Open thyroidectomy is currently the standard surgery option for thyroid diseases. However, this approach unavoidably leaves a visible neck scar. Many modified techniques have been developed to reduce the size of the neck scar, including minimally-invasive open thyroid surgery and video-assisted thyroidectomy (MIVAT). Recently, Natural Orifice Transluminal Endoscopic Surgery (NOTES) for thyroidectomy was developed. This surgical technique completely avoids visible cutaneous scarring by means of an approach through the oral cavity. Two techniques have been described:
1) a sublingual approach, which causes severe tissue damage with a high complication rate and 2) an oral vestibular approach.
The indications for TOETVA are:
- – Thyroid gland of a diameter not exceeding 10 cm
- – Benign thyroid nodule(s)
- – Papillary microcarcinoma with no evidence of metastasis
- – Follicular neoplasm
- – Well-controlled Graves’s disease.
- – Grade 1 substernal goiters
Early experience demonstrated that TOETVA can be performed safely on patients who had previously undergone surgery or radiation at the chin and neck area. Moreover, it was no longer contraindicated for patients with dental braces.
All patients underwent routine investigation including thyroid function tests, neck ultrasonography, and/or fine needle aspiration. Patient preparation is identical to that for standard open surgery. Dental evaluation by a dentist is only necessary for patients with severe oral hygiene issues. No routine dental examination is required.

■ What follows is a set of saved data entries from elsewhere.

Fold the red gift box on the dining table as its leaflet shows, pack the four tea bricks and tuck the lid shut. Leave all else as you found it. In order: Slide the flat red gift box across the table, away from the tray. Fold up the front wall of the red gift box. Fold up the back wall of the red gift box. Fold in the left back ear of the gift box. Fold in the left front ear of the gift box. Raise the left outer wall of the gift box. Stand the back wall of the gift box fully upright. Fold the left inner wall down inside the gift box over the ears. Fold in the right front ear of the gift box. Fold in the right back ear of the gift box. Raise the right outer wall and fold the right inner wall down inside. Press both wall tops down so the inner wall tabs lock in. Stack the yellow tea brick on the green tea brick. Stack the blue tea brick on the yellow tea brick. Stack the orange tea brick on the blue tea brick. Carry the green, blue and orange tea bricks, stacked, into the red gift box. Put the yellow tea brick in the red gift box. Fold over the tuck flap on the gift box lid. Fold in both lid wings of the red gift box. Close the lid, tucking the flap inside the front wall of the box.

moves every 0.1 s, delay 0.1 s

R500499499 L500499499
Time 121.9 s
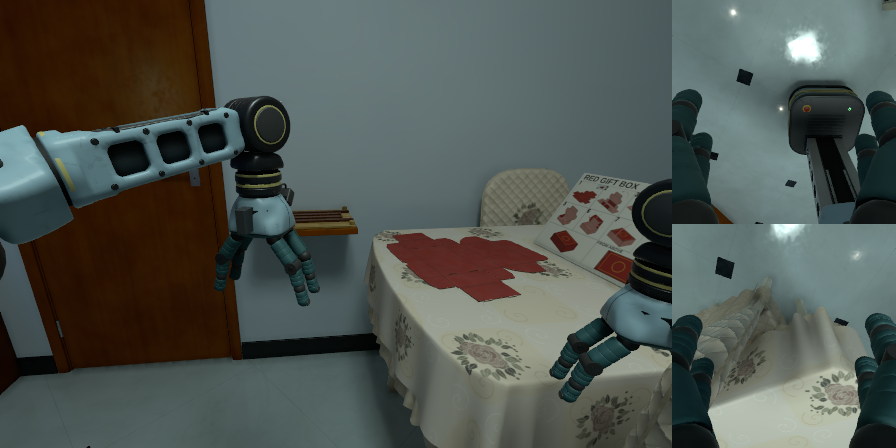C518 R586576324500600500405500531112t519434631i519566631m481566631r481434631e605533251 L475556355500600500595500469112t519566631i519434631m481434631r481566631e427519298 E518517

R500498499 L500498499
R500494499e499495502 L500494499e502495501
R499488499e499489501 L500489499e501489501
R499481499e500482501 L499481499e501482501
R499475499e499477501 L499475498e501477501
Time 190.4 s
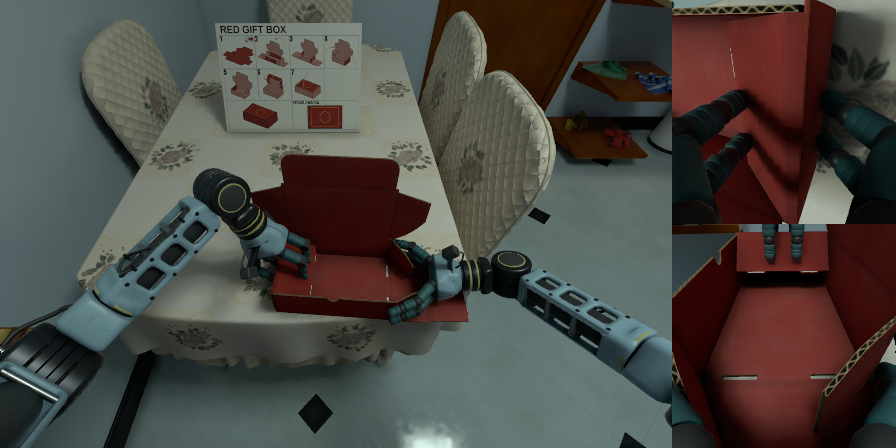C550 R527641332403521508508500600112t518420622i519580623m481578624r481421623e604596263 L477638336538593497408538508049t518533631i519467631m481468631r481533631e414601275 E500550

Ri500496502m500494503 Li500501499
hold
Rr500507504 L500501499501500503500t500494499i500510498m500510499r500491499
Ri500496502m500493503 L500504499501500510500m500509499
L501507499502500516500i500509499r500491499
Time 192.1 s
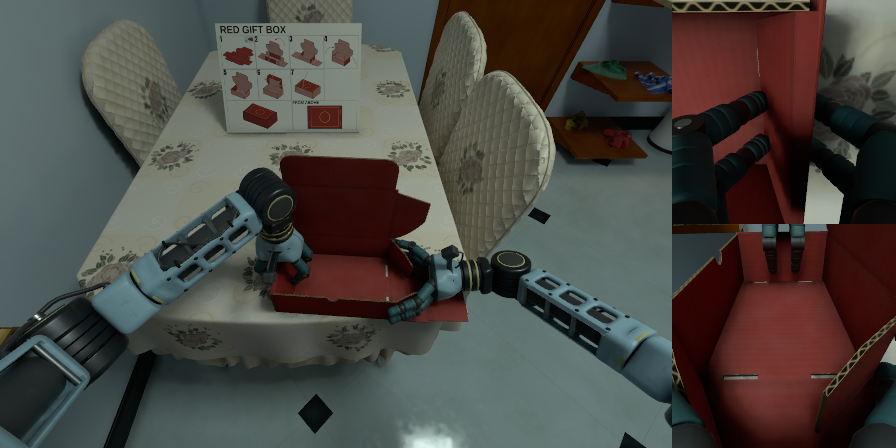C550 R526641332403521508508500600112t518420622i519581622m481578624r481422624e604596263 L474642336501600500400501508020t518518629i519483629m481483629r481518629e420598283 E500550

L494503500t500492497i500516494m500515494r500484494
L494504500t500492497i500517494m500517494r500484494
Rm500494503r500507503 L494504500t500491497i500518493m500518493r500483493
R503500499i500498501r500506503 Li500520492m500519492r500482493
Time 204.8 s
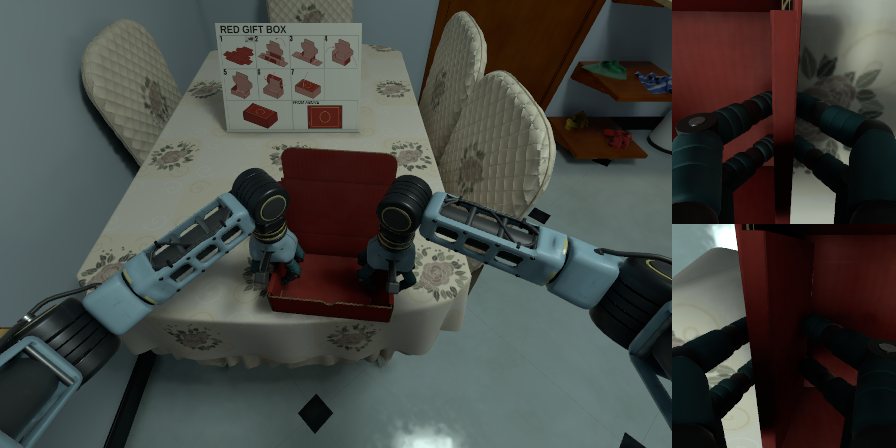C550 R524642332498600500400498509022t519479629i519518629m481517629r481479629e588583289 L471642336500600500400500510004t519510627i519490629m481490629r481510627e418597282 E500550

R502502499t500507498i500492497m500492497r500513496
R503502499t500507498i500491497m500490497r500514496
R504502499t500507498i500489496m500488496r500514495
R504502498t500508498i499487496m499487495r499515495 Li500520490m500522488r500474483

The patient is placed in the supine position. The shoulders are lifted with sandbags and the neck is slightly extended. All patients receive general anesthesia with nasotracheal intubation. The oral cavity is cleaned with 0.05% Hibitane in water. The surgeon is at a point above the patient’s head, while the assistant and the camera operator stand on either side of the patient’s neck. A 10-mm incision is made in the center of the oral room just above the lower part of the labial frenum. Next, 30 ml of 1: 500,000 saline adrenaline (1 mg of adrenaline in 500 ml of NSS) is injected through a Veress needle through the incision site for hydrodissection in the anterior area of the muscles of the neck and the workspace is opened using a medium-size Kelly clamp. CO2 insufflation is maintained at 6 mmHg with a flow rate of 15 L / min through the 10 mm central trocar. Two 5 mm trocars are inserted through the lateral incisions into the working space parallel to the 10 mm trocar.
The boundaries of the subplatysmal work space are defined as follows:
- 1) lower border in the sternal notch,
- 2) lateral borders at the edges of the sternocleidomastoid muscles, and
- 3) upper border in the thyroid cartilage.
Thyroid dissection is performed by preserving the superior thyroid nerve and the parathyroid glands. The recurrent laryngeal nerve is identified and the specimen is extracted by endobag. If total thyroidectomy is necessary, the procedure is repeated on the contralateral side. For papillary microcarcinoma patients, level VI dissection of the central lymph node of the neck is routinely performed. The strap muscles are re-approximated using Polyglactin 3/0 sutures. The oral cavity incisions are closed using Polyglactin 4/0 sutures.
A gauze pressure dressing is placed around the chin for 24 h. Sipping water is allowed immediately after surgery. Patients receive a liquid diet on the day of surgery (day 0) and a soft diet for 1 day postoperatively. Patients are allowed to rinse their mouths with mouthwash and brush their teeth 1 week after the operation. Intravenous antibiotics are given for 48 h and switched to oral antibiotics for 7 days postoperatively. If a surgical drain is deemed necessary, it is removed on day 2 after the procedure. Patients are admitted for 2–3 days, with follow-up visits at 1 week, 1 month, 3 months, 6 months and 1 year after surgery. Patients are assessed for vocal cord function using a flexible or rigid laryngoscope.
The TOETVA technique is feasible and safe in selected patients. The advantages of this technique over other remote access approaches include its ability to afford equal access to both sides of the neck, the decreased tissue dissection required, and the excellent view of the anatomy provided, similar to an open approach. Further, it is the only approach that avoids any cutaneous scarring. However, further prospective studies are necessary to evaluate the value of the procedure, its risks and long-term results.